Cidade cearense enfrenta déficit: só 1 delegado e 2 policiais civis para 52 mil moradores

Publicada em • Zeudir Queiroz
Foto: Reprodção

A quantidade reduzida de efetivo policial para investigação de crimes tem causado preocupação no município de Boa Viagem, a 219 quilômetros de Fortaleza. Atualmente, a cidade conta com apenas um delegado e dois policiais civis na ativa para atender mais de 52 mil habitantes.

MPCE reforça alerta e recomenda aumento do efetivo

O número insuficiente de agentes foi divulgado pelo Ministério Público do Ceará (MPCE) nesta segunda-feira (17). O órgão recomendou que o Governo do Estado aumente o efetivo policial para dar conta da demanda local. A medida, segundo a 2ª Promotoria de Justiça da comarca, decorre do crescimento dos homicídios e da atuação de organizações criminosas na região.

Oficialmente, a cidade possui um delegado e quatro policiais civis, mas dois destes agentes estão afastados, agravando ainda mais o déficit nas investigações.

Sobrecarga e risco de comprometimento dos serviços

Para o Ministério Público, o atual quadro de servidores é insuficiente para atender às necessidades da população. O órgão destaca que há sobrecarga de trabalho, elevado número de inquéritos pendentes e conflitos entre facções criminosas, o que exige uma resposta mais robusta do Estado.

A falta de profissionais também pode comprometer procedimentos básicos, como registro de boletins de ocorrência, cumprimento de mandados e investigações mais complexas.

Prazo para resposta do governo do estado

O Governo do Ceará tem 20 dias para informar se irá cumprir a recomendação do MP. Caso contrário, poderão ser adotadas medidas administrativas e judiciais cabíveis.
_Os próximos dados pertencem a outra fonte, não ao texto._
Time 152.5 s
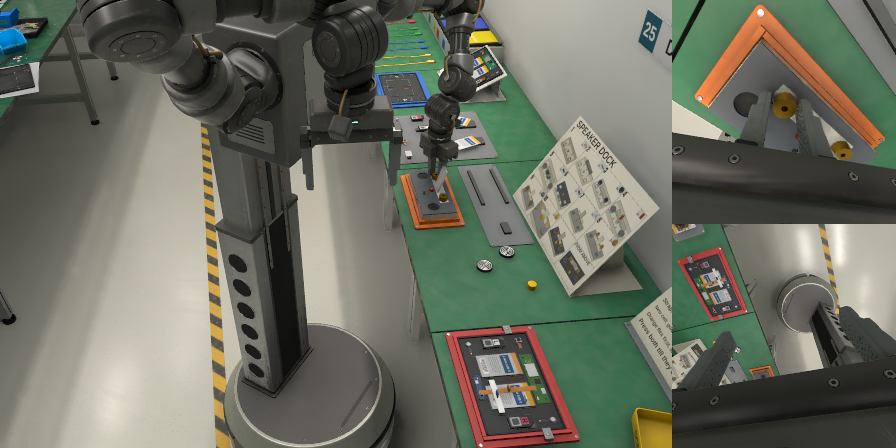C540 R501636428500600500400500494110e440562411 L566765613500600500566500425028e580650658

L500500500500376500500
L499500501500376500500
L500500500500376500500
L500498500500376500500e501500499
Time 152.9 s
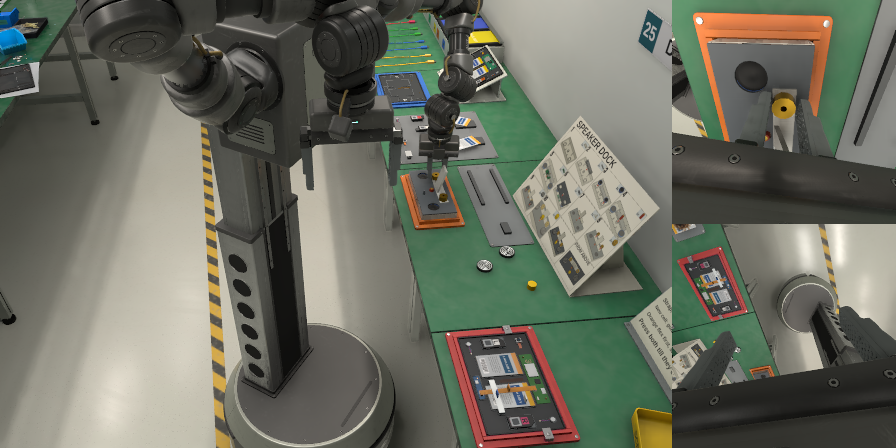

A Secretaria da Segurança Pública foi questionada sobre as afirmações do MP, mas não respondeu até a última atualização desta reportagem.

Crescente violência e ações simbólicas da polícia

Entre janeiro e outubro deste ano, Boa Viagem registrou 19 assassinatos, conforme dados da Secretaria da Segurança. Embora não haja confirmação de que todos estejam ligados a confrontos entre facções, a atuação dessas organizações pode ser percebida por meio de pichações com intimidações aos moradores.

Na quarta-feira (12), o delegado titular da cidade, Gelson Luiz Almeida Pinto, saiu em campo com outros policiais para cobrir essas mensagens.

Em publicação nas redes sociais, o delegado comentou:

“Pode parecer simbólico, e de fato é. Mas quando policiais se unem e apagam pichações que tentam intimidar a população, há ali um gesto de coragem e de pertencimento. Cada pincelada sobre o muro é uma forma silenciosa de dizer que o medo não terá a última palavra, que a lei e a ordem ainda moram nas ruas que juramos proteger.”